Wang Zhao-He ya no llora por los saqueos. Su cara desencajada por el llanto dio la vuelta al mundo cuando en diciembre del 2001 más de 500 personas vaciaron el supermercado en el que trabajaba. Hasta el arbolito de Navidad le robaron. El chino pronto se convirtió en leyenda barrial: algunos lo dieron por muerto, otros por perdido, y las versiones más creíbles lo ubicaban de regreso en su país natal. A cinco años del episodio, el hombre reapareció y, sin rencor ni pudor, proclama: “Chino quiere ser argentino”.
La odisea de Wang -rebautizado en estas tierras como Juan- es novelesca. Después de que destruyeran el local de Ciudadela, de propiedad de su cuñado, deambuló por diferentes lugares junto a su esposa Liu, costurera de oficio, y a su hijo Wang Wi, de 17 años.

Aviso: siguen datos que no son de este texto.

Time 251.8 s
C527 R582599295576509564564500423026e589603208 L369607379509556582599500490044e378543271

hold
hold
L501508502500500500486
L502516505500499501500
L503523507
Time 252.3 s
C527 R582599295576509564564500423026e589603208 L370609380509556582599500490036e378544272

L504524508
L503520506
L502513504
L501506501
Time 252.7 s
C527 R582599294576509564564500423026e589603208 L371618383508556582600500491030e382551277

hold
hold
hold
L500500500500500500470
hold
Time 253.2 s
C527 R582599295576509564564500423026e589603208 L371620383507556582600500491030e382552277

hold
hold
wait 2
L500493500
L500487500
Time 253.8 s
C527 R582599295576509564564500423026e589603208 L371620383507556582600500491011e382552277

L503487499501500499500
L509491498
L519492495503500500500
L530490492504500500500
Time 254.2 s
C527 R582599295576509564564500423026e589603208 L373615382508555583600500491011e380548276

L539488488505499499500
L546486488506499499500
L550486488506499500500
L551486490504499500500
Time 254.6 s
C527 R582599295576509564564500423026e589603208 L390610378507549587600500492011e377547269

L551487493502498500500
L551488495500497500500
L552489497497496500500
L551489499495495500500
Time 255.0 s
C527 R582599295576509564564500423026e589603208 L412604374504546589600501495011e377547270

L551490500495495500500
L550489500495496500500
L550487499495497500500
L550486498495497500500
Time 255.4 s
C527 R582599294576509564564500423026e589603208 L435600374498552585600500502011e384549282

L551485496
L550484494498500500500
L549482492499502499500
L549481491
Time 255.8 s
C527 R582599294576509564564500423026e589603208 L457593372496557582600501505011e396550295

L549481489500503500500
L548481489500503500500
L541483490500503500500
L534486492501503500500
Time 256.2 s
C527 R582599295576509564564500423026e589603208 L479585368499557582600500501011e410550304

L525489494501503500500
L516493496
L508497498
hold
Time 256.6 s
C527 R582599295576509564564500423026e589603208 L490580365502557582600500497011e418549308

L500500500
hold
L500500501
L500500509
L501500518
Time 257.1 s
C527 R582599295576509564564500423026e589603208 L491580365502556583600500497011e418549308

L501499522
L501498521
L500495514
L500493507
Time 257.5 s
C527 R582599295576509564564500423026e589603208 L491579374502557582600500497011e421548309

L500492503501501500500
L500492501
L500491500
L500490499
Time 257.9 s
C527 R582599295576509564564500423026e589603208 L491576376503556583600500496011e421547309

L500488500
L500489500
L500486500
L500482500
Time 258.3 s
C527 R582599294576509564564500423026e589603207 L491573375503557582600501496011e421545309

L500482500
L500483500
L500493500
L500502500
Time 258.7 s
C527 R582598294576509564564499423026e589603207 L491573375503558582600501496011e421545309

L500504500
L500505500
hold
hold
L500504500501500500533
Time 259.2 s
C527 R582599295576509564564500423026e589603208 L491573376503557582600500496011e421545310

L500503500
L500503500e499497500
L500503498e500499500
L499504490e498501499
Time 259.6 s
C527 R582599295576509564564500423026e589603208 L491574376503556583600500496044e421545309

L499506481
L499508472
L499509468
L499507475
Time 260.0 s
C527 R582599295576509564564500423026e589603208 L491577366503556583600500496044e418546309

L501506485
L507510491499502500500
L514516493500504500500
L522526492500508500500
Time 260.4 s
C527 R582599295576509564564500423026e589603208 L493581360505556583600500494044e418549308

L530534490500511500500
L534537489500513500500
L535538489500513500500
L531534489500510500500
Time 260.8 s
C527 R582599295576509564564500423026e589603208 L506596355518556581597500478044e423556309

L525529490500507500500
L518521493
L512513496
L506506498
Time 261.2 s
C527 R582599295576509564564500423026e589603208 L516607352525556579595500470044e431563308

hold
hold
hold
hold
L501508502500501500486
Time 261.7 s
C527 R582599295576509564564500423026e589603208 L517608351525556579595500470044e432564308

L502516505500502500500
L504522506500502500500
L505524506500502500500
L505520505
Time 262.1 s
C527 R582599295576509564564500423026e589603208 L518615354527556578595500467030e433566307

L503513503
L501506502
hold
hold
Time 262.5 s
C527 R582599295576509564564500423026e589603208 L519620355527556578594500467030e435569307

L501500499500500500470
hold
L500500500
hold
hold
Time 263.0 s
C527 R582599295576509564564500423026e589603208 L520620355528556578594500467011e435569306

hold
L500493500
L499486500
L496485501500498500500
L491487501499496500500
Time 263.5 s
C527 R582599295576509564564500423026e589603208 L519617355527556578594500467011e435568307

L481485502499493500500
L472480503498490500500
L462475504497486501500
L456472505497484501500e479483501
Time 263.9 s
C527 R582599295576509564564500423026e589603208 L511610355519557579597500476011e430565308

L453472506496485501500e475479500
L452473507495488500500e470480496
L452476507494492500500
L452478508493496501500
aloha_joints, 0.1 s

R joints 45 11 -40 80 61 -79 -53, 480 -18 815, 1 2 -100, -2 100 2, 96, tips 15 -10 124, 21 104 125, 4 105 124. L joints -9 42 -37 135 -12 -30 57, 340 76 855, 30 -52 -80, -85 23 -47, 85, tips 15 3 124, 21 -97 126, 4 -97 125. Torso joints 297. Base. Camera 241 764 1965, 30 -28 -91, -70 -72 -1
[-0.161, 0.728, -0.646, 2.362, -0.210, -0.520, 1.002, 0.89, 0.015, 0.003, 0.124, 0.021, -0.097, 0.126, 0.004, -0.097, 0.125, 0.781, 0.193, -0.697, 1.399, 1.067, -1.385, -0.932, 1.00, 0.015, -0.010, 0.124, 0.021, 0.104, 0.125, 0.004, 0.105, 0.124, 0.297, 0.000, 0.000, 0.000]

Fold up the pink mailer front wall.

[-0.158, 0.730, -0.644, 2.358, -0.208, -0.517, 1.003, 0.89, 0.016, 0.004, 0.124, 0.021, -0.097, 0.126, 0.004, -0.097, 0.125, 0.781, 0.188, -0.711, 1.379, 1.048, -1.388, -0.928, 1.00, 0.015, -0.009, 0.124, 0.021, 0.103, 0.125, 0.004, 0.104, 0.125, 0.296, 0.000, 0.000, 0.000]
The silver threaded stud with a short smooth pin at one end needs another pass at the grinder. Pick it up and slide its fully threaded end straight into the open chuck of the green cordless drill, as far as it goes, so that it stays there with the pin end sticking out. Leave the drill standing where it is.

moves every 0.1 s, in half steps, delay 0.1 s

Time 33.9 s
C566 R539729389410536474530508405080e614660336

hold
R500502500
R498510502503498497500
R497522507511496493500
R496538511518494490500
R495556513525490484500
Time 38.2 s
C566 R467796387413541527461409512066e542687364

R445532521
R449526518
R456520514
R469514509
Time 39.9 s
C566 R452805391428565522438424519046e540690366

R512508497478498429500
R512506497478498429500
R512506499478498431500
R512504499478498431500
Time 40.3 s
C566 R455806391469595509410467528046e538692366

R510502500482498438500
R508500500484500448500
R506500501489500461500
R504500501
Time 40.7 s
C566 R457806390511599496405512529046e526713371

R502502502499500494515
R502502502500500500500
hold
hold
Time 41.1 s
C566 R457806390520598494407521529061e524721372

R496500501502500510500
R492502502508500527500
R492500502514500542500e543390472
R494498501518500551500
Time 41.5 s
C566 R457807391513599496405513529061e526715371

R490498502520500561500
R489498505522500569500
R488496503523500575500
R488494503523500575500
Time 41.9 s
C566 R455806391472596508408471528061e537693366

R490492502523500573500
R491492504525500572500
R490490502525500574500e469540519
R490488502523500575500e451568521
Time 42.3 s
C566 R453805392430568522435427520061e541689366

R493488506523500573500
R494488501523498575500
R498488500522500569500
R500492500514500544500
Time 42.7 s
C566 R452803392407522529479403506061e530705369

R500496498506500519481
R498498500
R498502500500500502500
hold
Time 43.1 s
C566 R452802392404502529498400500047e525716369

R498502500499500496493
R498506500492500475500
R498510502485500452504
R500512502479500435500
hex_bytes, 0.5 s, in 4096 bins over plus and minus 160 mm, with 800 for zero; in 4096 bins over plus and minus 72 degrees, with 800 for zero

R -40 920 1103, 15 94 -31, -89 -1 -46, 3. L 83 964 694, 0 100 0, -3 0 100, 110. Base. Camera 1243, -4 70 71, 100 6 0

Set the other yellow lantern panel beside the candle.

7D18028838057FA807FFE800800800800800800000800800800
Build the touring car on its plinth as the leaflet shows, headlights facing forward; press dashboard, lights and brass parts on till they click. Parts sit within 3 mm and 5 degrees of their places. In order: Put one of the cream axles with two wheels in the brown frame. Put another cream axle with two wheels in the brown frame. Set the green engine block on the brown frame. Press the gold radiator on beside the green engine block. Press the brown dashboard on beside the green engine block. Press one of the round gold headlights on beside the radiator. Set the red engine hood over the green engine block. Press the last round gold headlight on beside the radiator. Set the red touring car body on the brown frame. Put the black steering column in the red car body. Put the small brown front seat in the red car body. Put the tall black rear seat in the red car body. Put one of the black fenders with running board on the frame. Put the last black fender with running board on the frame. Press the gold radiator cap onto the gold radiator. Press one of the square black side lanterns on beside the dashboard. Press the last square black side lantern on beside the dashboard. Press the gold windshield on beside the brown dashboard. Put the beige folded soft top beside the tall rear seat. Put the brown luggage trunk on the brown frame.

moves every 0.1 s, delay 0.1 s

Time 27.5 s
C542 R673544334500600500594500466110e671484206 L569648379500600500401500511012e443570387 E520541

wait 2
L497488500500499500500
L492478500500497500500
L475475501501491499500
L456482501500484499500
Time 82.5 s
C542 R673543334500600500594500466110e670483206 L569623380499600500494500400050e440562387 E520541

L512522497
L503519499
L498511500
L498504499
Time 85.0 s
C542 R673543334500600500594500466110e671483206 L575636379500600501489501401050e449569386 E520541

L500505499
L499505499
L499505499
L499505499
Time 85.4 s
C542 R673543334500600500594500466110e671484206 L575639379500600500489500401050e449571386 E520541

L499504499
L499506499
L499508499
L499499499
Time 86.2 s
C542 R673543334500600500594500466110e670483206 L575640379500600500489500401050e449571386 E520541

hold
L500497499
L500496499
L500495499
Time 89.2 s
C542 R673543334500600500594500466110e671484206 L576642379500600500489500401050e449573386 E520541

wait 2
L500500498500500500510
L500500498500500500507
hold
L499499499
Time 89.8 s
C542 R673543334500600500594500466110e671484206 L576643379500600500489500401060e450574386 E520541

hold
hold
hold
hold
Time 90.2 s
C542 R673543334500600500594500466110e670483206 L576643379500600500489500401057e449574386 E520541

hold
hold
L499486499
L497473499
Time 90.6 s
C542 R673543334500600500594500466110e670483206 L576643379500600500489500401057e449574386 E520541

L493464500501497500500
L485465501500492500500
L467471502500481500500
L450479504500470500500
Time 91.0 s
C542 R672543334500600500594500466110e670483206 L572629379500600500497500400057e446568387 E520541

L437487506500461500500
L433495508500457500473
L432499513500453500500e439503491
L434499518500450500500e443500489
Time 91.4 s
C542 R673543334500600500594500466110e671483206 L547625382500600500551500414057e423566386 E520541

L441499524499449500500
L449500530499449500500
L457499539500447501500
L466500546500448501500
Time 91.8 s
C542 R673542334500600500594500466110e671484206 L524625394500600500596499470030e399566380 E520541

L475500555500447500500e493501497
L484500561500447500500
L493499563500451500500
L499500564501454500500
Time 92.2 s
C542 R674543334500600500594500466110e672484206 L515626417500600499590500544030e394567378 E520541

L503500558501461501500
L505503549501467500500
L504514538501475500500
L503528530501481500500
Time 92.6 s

Dice que lo ayudó a paliar el hambre “un amigo de Canal 7”, llamado Gabriel. Estuvo doce meses desocupado. “Cabeza muy mal”, dice Wang, con su primitivo español. Había quedado aturdido por el despojo. Pero pronto pudo sacar algo de rédito de su imagen y cual maestro del “marketing amarillo” usó la historia para conseguir empleo en otros mercados. Ahora es repositor del supermercado Huasheng, en Laprida al 900, en pleno Barrio Norte porteño.
(sbt)100% argento.(sbt2)Wang insiste: “Chino quiere trabajar acá. No quiere problemas”. A fines del 2004 inició el trámite para obtener la ciudadanía argentina en el juzgado Nº 8 del fuero Civil y Comercial. Quiere probar sus dichos. Va detrás del mostrador y saca una carpeta llena de papeles: recortes de diarios y revistas con su foto, papelerío impositivo y copia del expediente judicial. Explica que en los tribunales le indicaron que necesitaba documentación que debía ir a buscar a su país de origen. “Le dijeron que le faltaban unos sellos de la policía china y la cancillería”, acota Freddy, un carnicero bonachón que, cuando hace falta, oficia de traductor.
Así, Wang volvió a Fuzhou, en la provincia de Fujian, al sudeste de China, donde nació en marzo de 1961. Poco cuenta de su paso por el ejército -prestó servicios durante ocho años-, de su posterior empleo en el municipio y de por qué no quiere vivir en el gigante asiático, que abandonó en el 2000. Él no da crédito a quienes lo tildan de furioso anticomunista y arguye razones económicas: “En China hay muchos negocios, todos iguales. Por eso, chino prefiere negocio acá”.
Sus compañeros de trabajo dicen que el sueño de Wang es abrir su propio supermercado, una vez que consiga la ciudadanía y pueda traer a sus familiares que quedaron en Fuzhou. El lugar elegido para su emprendimiento es Bahía Blanca.
Wang todavía goza de popularidad. Dice que la gente lo reconoce, a pesar de sus kilitos de más. Casi como un aval de su teoría, una clienta bromea: “¡Le siguen haciendo notas y el sinvergüenza todavía no aprendió a hablar español!”. Él se ríe a carcajadas. Entiende más de lo que parece. No pierde de vista su objetivo y pide: “Llame a tribunales por chino. Trámite muy largo”. Se queja por la demora y teme ser engañado. Justo Wang no quiere ser víctima del famoso cuento chino.